The City built a new theatre with bonds voted by the public. The new theatre, designed by Eugene Werlin and Associates, won several awards: the American Iron and Steel Institute’s Biannual Award (1969), the American Institute of Steel Construction’s Award of Excellence, and the James E. Lincoln Arc Welding Foundation Award. Columns from the original building were moved to the Mecom-Rockwell Colonnade Fountain in front of the Warwick Towers between Fannin and San Jacinto at Hermann Drive.

Before the theatre was officially re-opened, presidential candidate Richard Nixon used the facility for a major campaign speech.

The opening performance at the new theatre was a Summer Symphony performance on September 1, 1968. 15,000 patrons attended the performance.

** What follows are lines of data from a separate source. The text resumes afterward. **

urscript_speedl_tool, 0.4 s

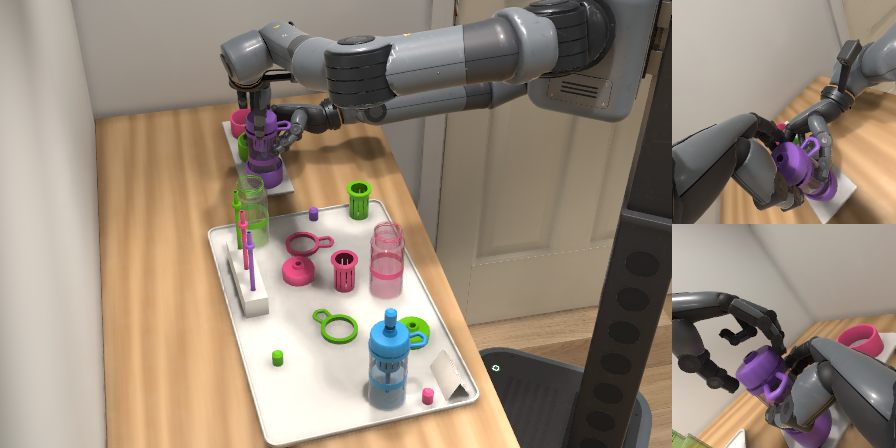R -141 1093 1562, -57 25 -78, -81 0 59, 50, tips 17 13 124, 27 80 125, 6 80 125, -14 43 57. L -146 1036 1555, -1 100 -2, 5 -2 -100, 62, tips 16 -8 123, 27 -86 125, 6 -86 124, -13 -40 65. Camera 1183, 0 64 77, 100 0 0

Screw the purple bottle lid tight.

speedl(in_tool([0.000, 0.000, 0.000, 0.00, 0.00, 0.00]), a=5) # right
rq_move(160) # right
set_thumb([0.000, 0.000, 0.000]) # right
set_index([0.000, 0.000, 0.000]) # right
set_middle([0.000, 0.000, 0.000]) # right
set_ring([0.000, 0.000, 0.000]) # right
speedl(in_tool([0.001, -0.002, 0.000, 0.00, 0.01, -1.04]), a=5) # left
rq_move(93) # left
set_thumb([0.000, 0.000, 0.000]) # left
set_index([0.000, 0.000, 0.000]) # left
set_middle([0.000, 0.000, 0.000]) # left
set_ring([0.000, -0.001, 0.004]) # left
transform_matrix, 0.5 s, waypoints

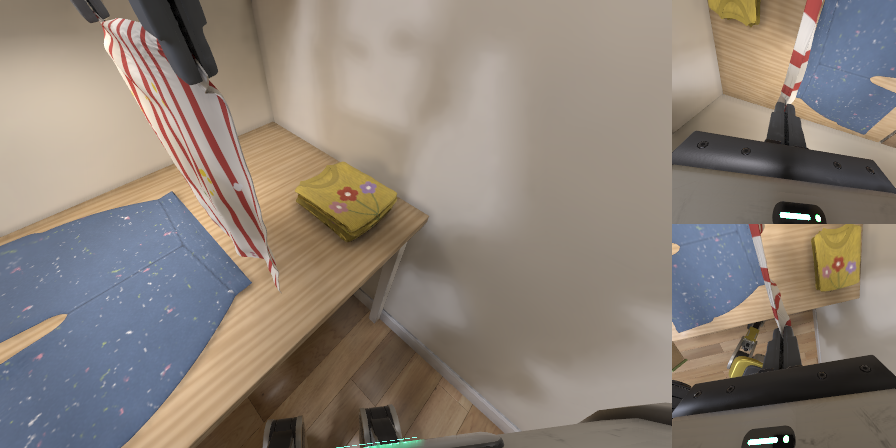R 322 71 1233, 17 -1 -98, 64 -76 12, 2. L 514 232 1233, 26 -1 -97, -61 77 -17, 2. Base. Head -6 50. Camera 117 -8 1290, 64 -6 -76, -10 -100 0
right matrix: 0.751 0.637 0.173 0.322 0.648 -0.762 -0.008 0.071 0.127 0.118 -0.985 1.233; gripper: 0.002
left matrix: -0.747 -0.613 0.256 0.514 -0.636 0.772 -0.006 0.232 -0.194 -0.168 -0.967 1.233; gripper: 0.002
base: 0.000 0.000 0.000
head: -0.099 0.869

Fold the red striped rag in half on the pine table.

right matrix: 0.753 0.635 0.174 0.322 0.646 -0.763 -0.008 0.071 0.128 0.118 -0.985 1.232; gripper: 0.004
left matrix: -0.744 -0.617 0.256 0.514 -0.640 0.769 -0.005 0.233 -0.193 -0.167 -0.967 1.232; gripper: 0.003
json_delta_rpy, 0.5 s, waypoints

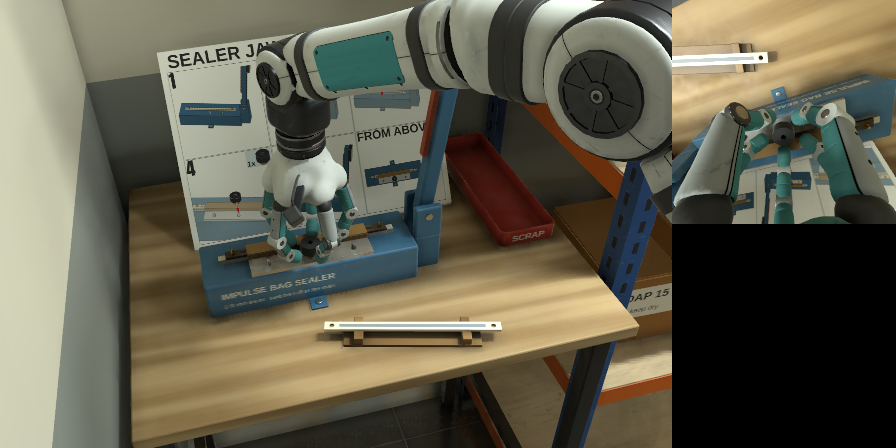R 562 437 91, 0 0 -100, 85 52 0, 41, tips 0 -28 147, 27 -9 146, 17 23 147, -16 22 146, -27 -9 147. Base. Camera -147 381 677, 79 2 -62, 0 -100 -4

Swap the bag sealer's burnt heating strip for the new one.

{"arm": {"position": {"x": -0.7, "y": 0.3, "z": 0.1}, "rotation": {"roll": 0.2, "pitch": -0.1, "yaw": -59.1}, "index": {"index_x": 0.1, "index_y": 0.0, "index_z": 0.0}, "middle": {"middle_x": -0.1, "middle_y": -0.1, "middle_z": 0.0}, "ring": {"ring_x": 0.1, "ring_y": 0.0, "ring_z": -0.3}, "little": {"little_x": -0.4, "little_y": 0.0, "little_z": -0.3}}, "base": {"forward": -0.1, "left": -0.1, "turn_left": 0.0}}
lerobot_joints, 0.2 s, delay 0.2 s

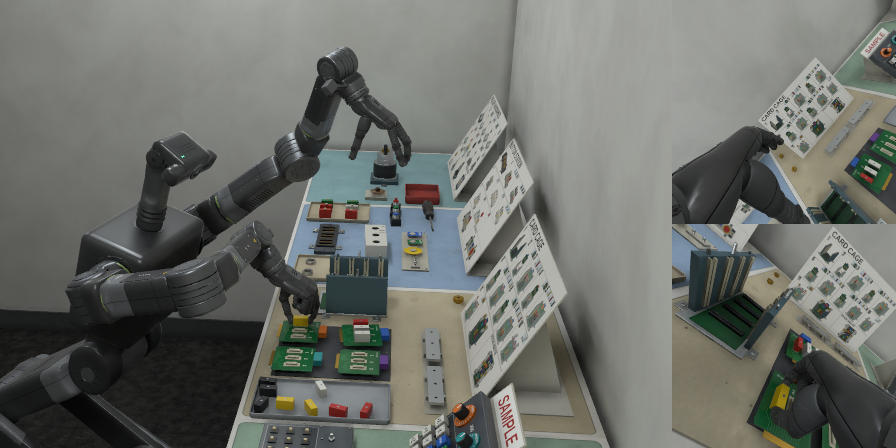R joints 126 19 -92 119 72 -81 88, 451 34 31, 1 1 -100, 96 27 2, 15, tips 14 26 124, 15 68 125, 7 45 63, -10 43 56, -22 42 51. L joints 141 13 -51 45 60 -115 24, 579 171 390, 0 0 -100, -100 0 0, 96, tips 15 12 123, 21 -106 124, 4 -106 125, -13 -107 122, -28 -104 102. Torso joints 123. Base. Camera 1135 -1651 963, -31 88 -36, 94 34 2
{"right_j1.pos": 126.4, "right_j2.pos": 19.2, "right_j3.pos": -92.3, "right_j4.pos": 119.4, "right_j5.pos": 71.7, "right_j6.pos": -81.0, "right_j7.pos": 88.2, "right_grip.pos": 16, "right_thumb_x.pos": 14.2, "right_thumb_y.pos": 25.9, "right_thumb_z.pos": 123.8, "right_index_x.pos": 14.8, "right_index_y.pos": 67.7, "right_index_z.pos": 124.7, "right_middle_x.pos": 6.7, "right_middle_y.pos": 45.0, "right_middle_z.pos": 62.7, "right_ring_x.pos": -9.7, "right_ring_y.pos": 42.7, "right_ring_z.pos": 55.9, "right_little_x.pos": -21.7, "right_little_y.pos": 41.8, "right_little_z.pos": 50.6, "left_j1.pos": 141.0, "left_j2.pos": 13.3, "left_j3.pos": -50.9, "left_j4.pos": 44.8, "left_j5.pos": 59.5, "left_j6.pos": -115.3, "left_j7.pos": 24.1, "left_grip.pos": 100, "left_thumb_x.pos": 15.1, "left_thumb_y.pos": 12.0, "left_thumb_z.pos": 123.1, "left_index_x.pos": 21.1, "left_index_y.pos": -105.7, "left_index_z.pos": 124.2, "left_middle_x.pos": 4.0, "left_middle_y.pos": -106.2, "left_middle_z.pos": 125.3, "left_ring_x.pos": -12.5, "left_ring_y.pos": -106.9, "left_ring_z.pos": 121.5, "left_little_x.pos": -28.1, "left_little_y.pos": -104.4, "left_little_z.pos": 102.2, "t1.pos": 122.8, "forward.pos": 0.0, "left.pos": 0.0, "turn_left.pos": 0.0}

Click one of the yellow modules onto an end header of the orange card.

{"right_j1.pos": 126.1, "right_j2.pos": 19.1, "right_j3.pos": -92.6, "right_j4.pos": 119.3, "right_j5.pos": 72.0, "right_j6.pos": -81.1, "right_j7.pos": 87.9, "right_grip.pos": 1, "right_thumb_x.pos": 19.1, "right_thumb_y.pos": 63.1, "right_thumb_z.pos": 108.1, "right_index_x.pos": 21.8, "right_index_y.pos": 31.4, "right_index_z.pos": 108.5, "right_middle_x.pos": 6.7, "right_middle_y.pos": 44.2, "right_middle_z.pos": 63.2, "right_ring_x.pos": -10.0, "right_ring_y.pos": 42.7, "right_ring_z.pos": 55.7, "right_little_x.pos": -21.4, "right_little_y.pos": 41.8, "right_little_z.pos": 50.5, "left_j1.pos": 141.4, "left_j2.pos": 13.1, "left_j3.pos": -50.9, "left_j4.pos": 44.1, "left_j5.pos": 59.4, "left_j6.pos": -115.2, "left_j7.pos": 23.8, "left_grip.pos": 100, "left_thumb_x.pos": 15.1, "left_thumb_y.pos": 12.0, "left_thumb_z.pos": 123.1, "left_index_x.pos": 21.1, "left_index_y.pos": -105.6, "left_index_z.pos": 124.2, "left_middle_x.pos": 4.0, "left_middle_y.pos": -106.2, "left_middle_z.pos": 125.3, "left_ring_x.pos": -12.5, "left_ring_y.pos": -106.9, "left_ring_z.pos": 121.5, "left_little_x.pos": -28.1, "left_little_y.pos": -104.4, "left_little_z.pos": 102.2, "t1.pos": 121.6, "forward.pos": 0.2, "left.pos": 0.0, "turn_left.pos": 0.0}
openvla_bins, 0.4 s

Controversy swirled around the installation of the tragedy-comedy masks designed by Harry Fulcher in the same year. The abstractedly painted turquoise and orange masks were intended as a unification tool of two ideas, the traditional theme and the contemporary architecture of the theatre.

May 14, 1968
First meeting of proposed Miller Theatre Advisory Council.

September 15, 1968
Theatre Under the Stars produced “Bells Are Ringing,” starting a tradition of free musicals that have entertained thousands each year since.

January 22, 1969
City Council sets fee schedule for MOT use.

The City began providing general revenue funding for productions at MOT allocated by the Parks Director and the Miller Theatre Advisory Council.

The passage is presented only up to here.